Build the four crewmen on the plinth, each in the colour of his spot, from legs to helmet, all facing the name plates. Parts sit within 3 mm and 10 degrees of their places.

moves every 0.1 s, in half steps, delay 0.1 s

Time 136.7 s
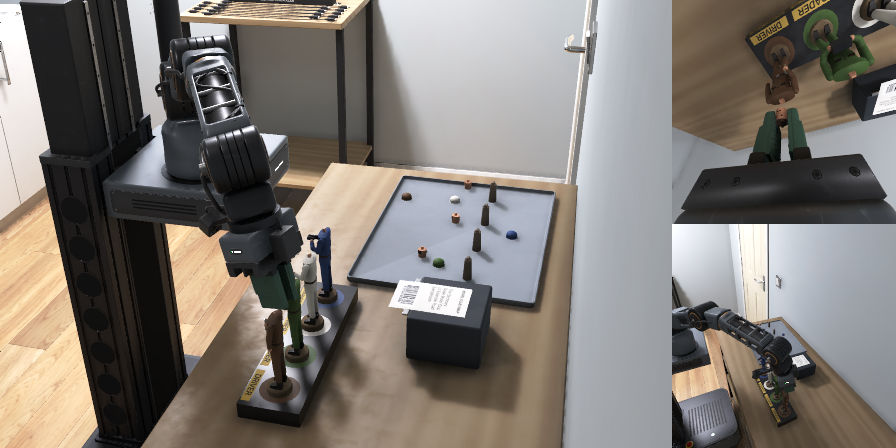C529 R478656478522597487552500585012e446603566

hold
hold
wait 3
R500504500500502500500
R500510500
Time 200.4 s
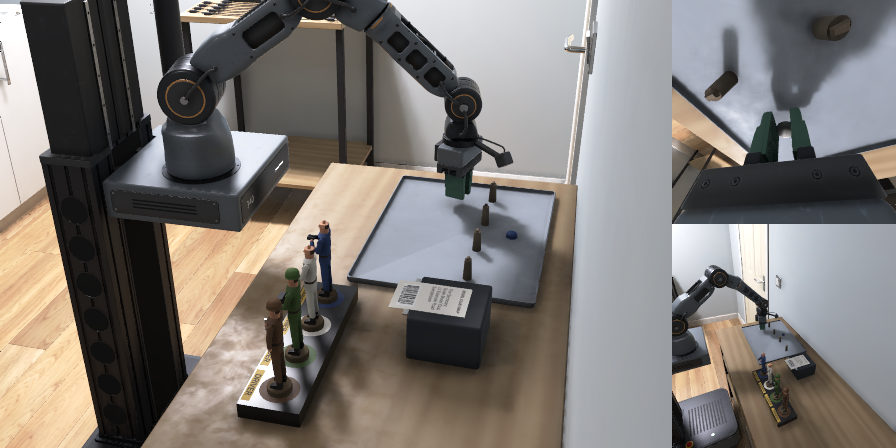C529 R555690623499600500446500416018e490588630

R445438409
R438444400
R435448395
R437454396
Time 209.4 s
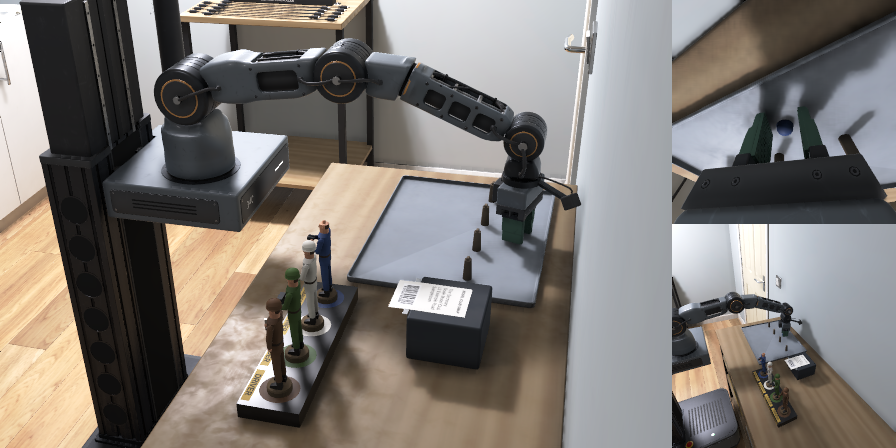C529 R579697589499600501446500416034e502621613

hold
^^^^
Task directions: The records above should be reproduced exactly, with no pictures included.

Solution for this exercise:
Build the four crewmen on the plinth, each in the colour of his spot, from legs to helmet, all facing the name plates. Parts sit within 3 mm and 10 degrees of their places.

moves every 0.1 s, in half steps, delay 0.1 s

Time 136.7 s
C529 R478656478522597487552500585012e446603566

hold
hold
wait 3
R500504500500502500500
R500510500
Time 200.4 s
C529 R555690623499600500446500416018e490588630

R445438409
R438444400
R435448395
R437454396
Time 209.4 s
C529 R579697589499600501446500416034e502621613

hold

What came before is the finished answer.